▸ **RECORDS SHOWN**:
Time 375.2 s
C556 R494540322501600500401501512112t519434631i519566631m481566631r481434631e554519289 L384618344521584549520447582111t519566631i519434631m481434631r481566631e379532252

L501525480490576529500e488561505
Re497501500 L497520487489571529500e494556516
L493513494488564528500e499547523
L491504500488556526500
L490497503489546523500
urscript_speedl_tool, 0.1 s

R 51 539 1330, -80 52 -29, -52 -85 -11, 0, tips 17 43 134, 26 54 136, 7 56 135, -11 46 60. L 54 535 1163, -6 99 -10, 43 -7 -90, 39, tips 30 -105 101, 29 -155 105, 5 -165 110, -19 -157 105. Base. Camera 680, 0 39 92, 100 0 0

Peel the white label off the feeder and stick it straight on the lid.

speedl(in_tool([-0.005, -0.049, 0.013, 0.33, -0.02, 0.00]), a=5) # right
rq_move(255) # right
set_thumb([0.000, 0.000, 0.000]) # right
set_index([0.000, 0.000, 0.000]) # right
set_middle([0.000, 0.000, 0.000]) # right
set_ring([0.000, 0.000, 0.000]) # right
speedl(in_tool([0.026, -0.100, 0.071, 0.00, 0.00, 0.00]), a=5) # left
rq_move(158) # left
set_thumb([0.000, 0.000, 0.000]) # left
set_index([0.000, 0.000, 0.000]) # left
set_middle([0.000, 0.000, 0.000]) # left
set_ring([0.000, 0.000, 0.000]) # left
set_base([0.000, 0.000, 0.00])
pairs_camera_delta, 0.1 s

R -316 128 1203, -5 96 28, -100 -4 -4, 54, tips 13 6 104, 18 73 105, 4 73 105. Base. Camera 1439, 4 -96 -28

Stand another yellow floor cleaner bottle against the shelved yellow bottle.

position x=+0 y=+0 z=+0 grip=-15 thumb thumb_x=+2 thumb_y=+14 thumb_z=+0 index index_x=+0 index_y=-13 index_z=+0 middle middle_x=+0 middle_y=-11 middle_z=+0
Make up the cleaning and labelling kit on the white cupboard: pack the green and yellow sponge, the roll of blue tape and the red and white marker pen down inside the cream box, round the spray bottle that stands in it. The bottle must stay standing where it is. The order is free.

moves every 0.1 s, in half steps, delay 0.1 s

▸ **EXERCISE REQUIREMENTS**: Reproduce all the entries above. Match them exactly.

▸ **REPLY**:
Time 375.2 s
C556 R494540322501600500401501512112t519434631i519566631m481566631r481434631e554519289 L384618344521584549520447582111t519566631i519434631m481434631r481566631e379532252

L501525480490576529500e488561505
Re497501500 L497520487489571529500e494556516
L493513494488564528500e499547523
L491504500488556526500
L490497503489546523500
urscript_speedl_tool, 0.1 s

R 51 539 1330, -80 52 -29, -52 -85 -11, 0, tips 17 43 134, 26 54 136, 7 56 135, -11 46 60. L 54 535 1163, -6 99 -10, 43 -7 -90, 39, tips 30 -105 101, 29 -155 105, 5 -165 110, -19 -157 105. Base. Camera 680, 0 39 92, 100 0 0

Peel the white label off the feeder and stick it straight on the lid.

speedl(in_tool([-0.005, -0.049, 0.013, 0.33, -0.02, 0.00]), a=5) # right
rq_move(255) # right
set_thumb([0.000, 0.000, 0.000]) # right
set_index([0.000, 0.000, 0.000]) # right
set_middle([0.000, 0.000, 0.000]) # right
set_ring([0.000, 0.000, 0.000]) # right
speedl(in_tool([0.026, -0.100, 0.071, 0.00, 0.00, 0.00]), a=5) # left
rq_move(158) # left
set_thumb([0.000, 0.000, 0.000]) # left
set_index([0.000, 0.000, 0.000]) # left
set_middle([0.000, 0.000, 0.000]) # left
set_ring([0.000, 0.000, 0.000]) # left
set_base([0.000, 0.000, 0.00])
pairs_camera_delta, 0.1 s

R -316 128 1203, -5 96 28, -100 -4 -4, 54, tips 13 6 104, 18 73 105, 4 73 105. Base. Camera 1439, 4 -96 -28

Stand another yellow floor cleaner bottle against the shelved yellow bottle.

position x=+0 y=+0 z=+0 grip=-15 thumb thumb_x=+2 thumb_y=+14 thumb_z=+0 index index_x=+0 index_y=-13 index_z=+0 middle middle_x=+0 middle_y=-11 middle_z=+0
Make up the cleaning and labelling kit on the white cupboard: pack the green and yellow sponge, the roll of blue tape and the red and white marker pen down inside the cream box, round the spray bottle that stands in it. The bottle must stay standing where it is. The order is free.

moves every 0.1 s, in half steps, delay 0.1 s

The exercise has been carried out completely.